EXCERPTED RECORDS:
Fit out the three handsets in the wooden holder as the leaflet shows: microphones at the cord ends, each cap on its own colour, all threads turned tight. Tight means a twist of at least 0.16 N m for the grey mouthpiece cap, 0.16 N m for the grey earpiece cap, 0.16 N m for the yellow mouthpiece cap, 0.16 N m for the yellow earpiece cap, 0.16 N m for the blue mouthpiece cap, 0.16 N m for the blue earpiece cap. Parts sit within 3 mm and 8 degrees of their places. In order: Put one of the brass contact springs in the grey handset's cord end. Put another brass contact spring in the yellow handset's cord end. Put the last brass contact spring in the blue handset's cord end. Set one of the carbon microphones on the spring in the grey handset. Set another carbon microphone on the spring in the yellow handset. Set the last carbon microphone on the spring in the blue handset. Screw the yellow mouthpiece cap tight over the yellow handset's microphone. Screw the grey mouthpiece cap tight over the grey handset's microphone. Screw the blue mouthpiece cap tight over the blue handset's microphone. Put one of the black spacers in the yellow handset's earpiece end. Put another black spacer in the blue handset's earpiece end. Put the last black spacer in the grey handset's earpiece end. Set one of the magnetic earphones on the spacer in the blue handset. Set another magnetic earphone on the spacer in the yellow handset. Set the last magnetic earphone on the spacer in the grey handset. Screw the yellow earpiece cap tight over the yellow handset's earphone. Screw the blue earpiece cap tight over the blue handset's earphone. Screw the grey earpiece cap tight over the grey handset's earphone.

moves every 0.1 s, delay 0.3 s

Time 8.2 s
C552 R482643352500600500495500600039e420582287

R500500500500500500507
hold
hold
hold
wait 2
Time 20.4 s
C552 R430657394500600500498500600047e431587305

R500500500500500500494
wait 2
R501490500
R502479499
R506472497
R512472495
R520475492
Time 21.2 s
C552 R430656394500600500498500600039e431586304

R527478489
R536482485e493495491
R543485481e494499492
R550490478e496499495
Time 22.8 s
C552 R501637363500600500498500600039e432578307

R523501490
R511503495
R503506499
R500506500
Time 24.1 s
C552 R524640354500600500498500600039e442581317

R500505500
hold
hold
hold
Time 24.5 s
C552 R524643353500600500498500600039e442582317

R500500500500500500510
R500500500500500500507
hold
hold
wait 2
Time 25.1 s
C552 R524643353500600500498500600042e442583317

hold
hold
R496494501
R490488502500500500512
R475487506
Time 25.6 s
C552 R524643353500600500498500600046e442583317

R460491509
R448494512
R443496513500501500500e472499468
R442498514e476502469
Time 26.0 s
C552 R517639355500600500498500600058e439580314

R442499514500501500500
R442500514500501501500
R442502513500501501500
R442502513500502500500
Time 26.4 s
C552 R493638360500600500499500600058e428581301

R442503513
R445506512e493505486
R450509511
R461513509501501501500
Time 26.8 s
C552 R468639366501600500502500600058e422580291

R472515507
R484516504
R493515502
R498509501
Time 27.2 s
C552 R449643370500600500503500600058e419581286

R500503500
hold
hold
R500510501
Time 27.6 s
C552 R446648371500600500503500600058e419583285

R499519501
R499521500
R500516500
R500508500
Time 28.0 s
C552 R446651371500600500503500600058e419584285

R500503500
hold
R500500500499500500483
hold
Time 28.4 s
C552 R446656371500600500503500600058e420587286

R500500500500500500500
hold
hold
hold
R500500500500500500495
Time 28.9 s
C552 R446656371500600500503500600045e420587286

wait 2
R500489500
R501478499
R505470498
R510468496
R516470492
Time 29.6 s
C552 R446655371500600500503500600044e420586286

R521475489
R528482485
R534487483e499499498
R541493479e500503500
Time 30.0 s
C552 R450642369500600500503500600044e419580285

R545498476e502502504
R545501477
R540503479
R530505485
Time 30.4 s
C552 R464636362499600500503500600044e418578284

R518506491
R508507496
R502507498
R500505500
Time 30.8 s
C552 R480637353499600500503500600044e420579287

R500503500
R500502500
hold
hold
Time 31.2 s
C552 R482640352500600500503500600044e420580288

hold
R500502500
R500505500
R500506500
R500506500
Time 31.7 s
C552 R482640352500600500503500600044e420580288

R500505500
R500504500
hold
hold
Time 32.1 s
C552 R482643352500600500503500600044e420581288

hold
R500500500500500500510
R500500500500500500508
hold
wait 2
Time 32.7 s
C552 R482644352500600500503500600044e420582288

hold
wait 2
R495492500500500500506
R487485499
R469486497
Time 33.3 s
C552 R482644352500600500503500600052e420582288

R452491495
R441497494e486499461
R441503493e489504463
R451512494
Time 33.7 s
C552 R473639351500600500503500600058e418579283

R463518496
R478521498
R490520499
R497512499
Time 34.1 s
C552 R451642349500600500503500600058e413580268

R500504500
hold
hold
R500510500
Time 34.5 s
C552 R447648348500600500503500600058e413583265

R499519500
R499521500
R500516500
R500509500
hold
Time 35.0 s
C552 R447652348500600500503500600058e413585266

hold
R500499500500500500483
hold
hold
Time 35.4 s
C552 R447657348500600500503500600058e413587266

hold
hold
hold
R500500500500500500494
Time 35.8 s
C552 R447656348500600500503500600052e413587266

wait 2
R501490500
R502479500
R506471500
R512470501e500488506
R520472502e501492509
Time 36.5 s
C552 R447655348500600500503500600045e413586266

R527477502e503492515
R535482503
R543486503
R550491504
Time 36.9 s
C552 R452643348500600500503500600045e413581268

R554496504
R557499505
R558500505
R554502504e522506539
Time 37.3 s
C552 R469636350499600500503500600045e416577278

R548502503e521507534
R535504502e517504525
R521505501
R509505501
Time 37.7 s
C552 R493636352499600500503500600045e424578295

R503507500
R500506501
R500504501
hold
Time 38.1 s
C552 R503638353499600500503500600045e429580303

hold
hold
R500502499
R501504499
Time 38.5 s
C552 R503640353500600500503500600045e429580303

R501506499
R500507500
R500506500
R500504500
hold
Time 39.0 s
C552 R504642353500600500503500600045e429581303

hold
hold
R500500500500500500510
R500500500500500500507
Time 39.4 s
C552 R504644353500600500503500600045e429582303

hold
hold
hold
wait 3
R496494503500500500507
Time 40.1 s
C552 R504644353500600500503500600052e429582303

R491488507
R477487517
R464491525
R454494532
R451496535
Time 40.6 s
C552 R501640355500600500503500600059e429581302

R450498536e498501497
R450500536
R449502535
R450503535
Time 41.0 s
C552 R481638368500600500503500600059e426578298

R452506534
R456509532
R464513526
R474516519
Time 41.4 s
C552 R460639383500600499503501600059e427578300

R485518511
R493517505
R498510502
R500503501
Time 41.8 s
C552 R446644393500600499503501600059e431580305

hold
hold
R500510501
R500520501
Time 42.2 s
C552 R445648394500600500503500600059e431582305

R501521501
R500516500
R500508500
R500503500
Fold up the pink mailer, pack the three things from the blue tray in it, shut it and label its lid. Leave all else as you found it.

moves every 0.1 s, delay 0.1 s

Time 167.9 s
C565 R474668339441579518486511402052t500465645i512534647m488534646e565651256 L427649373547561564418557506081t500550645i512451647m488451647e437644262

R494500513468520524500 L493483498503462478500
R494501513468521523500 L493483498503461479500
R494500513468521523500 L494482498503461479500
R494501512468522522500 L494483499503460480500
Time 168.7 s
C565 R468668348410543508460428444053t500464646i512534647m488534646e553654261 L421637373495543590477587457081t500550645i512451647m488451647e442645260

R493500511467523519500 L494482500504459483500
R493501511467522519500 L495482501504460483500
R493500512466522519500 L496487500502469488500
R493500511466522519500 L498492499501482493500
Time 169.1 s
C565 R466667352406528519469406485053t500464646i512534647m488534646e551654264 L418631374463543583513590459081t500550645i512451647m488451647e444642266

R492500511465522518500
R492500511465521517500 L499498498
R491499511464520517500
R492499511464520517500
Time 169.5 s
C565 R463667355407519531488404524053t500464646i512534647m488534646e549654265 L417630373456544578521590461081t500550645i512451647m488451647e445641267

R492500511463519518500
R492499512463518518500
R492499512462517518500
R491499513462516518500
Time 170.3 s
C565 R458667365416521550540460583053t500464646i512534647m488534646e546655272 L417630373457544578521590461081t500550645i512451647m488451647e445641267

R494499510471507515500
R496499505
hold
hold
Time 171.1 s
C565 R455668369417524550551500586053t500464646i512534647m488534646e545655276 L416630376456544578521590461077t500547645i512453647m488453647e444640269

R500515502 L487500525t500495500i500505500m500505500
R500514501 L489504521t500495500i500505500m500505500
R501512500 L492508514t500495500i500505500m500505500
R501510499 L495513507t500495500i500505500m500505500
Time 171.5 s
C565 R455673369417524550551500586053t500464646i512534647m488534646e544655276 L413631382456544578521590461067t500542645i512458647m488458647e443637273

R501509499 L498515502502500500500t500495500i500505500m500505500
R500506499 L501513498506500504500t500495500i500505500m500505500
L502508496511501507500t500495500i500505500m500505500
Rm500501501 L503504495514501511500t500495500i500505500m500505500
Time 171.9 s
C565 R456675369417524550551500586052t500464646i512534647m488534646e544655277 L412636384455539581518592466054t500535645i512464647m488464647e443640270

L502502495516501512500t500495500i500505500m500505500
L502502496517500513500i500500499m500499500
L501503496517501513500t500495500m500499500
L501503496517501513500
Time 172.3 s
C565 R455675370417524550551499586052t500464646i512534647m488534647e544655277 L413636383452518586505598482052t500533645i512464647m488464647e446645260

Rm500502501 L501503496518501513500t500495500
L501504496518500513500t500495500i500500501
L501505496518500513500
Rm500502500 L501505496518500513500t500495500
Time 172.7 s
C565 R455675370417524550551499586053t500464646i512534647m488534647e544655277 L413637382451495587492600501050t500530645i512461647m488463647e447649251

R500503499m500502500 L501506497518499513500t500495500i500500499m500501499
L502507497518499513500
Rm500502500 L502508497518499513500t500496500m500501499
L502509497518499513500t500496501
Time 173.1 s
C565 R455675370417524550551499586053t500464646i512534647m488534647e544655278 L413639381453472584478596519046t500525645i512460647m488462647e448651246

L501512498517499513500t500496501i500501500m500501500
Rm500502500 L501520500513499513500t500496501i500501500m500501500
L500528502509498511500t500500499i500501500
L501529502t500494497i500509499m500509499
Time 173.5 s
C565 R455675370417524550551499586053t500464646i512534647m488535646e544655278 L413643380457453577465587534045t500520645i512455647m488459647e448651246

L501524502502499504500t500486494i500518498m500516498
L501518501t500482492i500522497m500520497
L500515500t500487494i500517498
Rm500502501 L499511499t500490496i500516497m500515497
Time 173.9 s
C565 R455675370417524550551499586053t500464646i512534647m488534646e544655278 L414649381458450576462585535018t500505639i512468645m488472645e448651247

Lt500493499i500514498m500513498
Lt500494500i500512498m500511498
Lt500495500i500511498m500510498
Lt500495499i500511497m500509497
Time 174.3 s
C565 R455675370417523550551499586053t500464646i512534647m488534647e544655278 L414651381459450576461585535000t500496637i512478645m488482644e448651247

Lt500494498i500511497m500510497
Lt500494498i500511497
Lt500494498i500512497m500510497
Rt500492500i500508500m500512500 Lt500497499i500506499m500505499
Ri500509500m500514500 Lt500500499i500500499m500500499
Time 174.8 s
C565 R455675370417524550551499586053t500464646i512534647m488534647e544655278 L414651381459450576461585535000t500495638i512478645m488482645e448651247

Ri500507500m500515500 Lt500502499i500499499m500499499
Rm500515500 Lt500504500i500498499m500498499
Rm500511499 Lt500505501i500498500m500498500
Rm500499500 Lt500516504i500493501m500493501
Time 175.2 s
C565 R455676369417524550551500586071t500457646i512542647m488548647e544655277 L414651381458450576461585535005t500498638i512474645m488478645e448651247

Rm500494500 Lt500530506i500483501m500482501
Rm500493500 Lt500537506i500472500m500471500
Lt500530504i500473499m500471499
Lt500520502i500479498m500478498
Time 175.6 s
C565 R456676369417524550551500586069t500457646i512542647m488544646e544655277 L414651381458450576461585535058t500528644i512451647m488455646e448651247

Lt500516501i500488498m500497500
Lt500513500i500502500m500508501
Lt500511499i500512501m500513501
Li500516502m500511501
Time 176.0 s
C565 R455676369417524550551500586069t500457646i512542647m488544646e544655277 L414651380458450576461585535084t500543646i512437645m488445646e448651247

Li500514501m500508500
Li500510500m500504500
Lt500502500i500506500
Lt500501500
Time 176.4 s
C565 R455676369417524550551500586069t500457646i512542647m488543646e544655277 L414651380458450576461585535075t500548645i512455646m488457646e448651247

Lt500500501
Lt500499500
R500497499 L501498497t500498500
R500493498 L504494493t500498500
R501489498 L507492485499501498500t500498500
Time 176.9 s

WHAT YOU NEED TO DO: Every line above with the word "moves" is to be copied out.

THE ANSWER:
moves every 0.1 s, delay 0.3 s
moves every 0.1 s, delay 0.1 s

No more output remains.